感谢Don的deepseq建议,我能够将问题范围缩小到mapM mutate,因为太多了。新版本有mutate',使用seq来阻止上传。

module Genetics where

import Data.List (maximumBy)
import Random (randomRIO)

class Gene g where
    -- How ideal is the gene from 0.0 to 1.0?
    fitness :: g -> Float

    -- How does a gene mutate?
    mutate :: g -> IO g

    -- How many species will be explored in each round?
    species :: [g] -> Int

best :: (Gene g) => [g] -> g
best = maximumBy (\a b -> compare (fitness a) (fitness b))

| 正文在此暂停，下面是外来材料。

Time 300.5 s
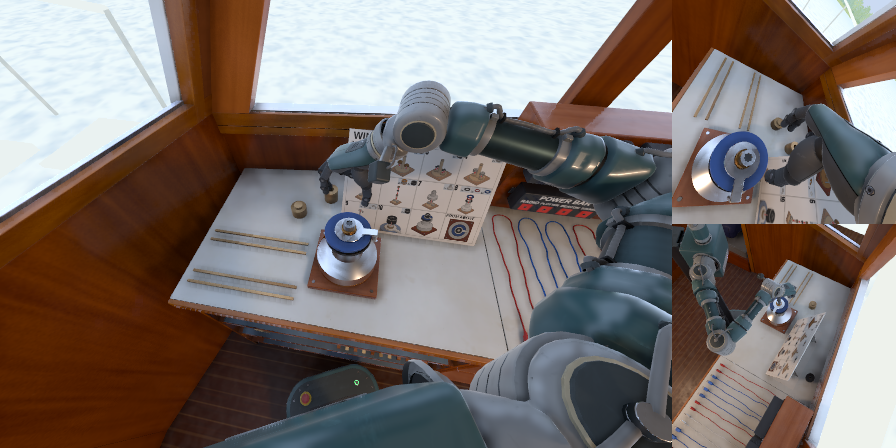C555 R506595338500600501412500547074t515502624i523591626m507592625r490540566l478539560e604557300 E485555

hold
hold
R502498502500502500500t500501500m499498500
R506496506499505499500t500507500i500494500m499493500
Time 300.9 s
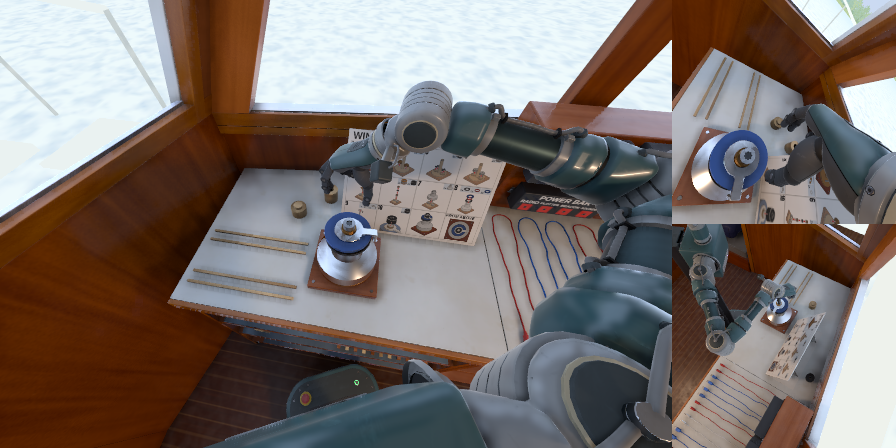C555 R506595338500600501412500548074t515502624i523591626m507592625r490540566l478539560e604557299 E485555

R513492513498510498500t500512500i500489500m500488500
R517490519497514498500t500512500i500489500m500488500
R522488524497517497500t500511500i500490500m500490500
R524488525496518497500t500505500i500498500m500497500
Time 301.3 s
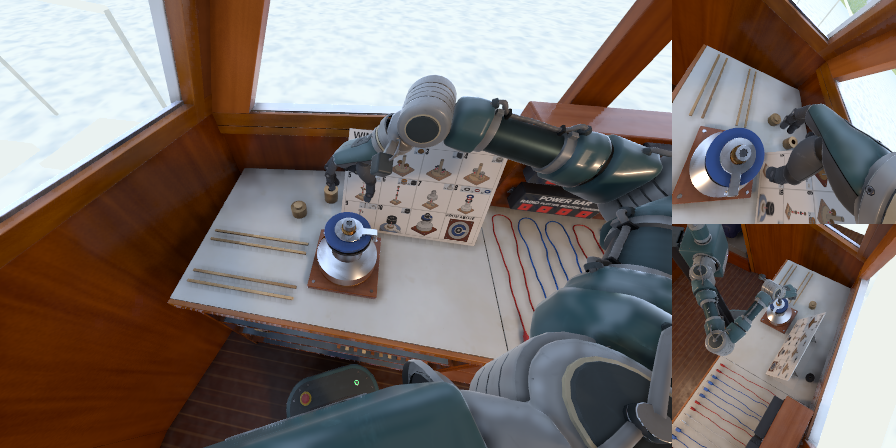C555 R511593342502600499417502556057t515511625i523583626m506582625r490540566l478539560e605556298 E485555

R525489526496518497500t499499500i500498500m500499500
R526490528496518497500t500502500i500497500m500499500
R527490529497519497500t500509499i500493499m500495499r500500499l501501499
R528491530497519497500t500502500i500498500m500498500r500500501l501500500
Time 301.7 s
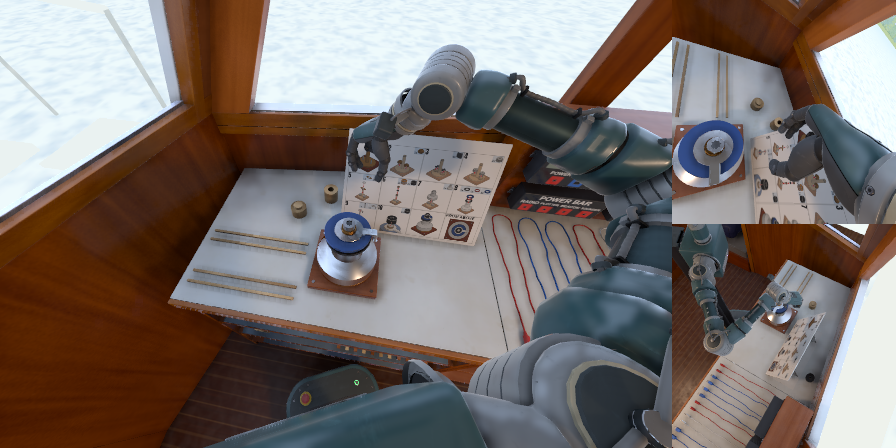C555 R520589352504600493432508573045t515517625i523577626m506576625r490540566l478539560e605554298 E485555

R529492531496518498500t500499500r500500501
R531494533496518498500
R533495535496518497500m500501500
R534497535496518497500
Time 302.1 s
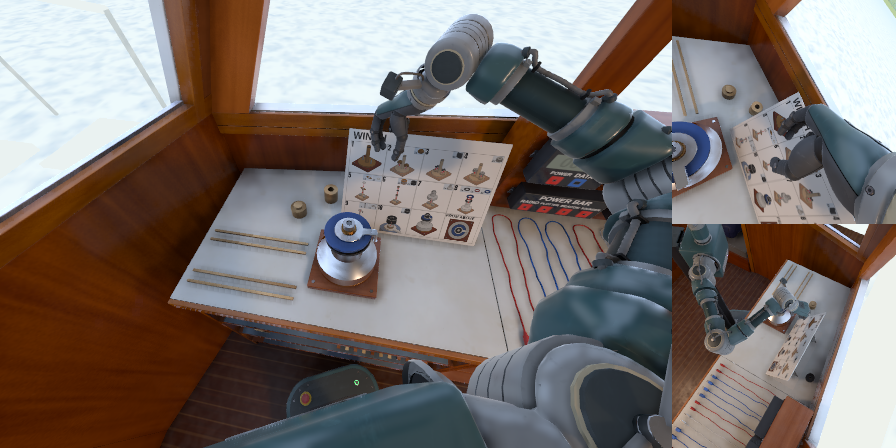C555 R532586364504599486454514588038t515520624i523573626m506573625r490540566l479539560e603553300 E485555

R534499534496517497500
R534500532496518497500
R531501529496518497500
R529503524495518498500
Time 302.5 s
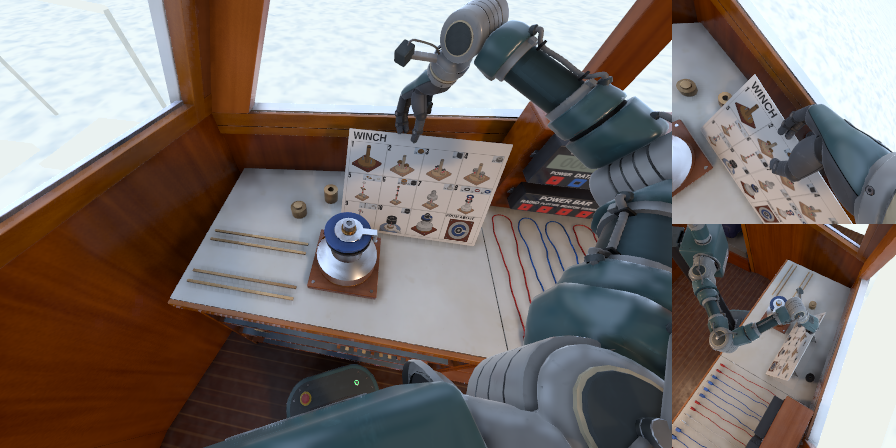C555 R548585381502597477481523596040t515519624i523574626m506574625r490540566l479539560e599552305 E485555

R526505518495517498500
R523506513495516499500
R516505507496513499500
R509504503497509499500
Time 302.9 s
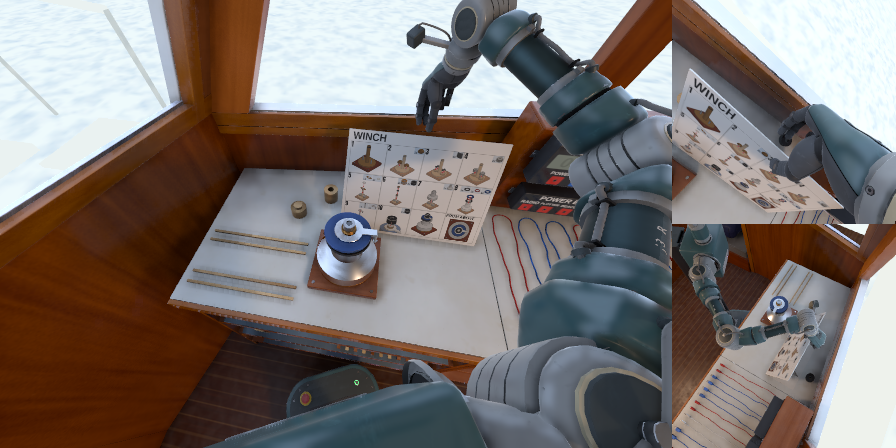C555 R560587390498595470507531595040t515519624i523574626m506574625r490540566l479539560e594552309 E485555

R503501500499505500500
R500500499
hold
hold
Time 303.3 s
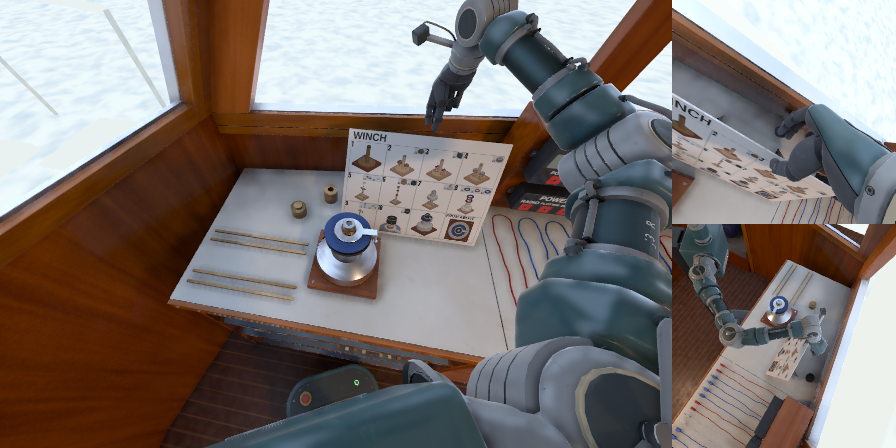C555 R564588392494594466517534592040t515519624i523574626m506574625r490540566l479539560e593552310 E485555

-- Prevents stack overflow
mutate' :: (Gene g) => g -> IO g
mutate' gene = do
    gene' <- mutate gene
    gene' `seq` return gene'

drift :: (Gene g) => [[g]] -> IO [[g]]
drift = mapM (mapM mutate')

compete :: (Gene g) => [g] -> IO [g]
compete pool = do
    let islands = map (replicate (species pool)) pool
    islands' <- drift islands
    let representatives = map best islands'
    return representatives

evolve :: (Gene g) => Int -> [g] -> IO [g]
evolve 0 pool = return pool
evolve n pool = compete pool >>= evolve (n - 1)

GitHub

答案 2 :(得分:1)

您可以使用(map head . map orderFitness)和单orderFitness,而不是使用sortBy maximumBy map deepseq。这不会节省太多(因为你从O(n log n)到O(n)并且可能从消除双映射获得另一个因子2),但是至少有点简单和更有效。你也可以摆脱逆转的呼吁。

我怀疑这可以在没有head . sortBy的情况下解决问题,但它应该是一种改进。

编辑:如果标准库和GHC是完美的,那么maximumBy将生成与map head . map sortBy完全相同的代码,而map (head . sortBy)会生成与sortBy相同的代码,遗憾的是这些代码都不是事情在实践中可能是真实的。 maximumBy会倾向于做一堆额外的内存分配,因为它是一种分而治之的算法。组合地图是您有时获得的优化,但不应指望。

更重要的是,使用{{1}}更具说明性。更容易看到代码的作用以及需要多长时间。利用优化也应该更容易,因为我们知道目标是什么,而不仅仅是我们如何得到它。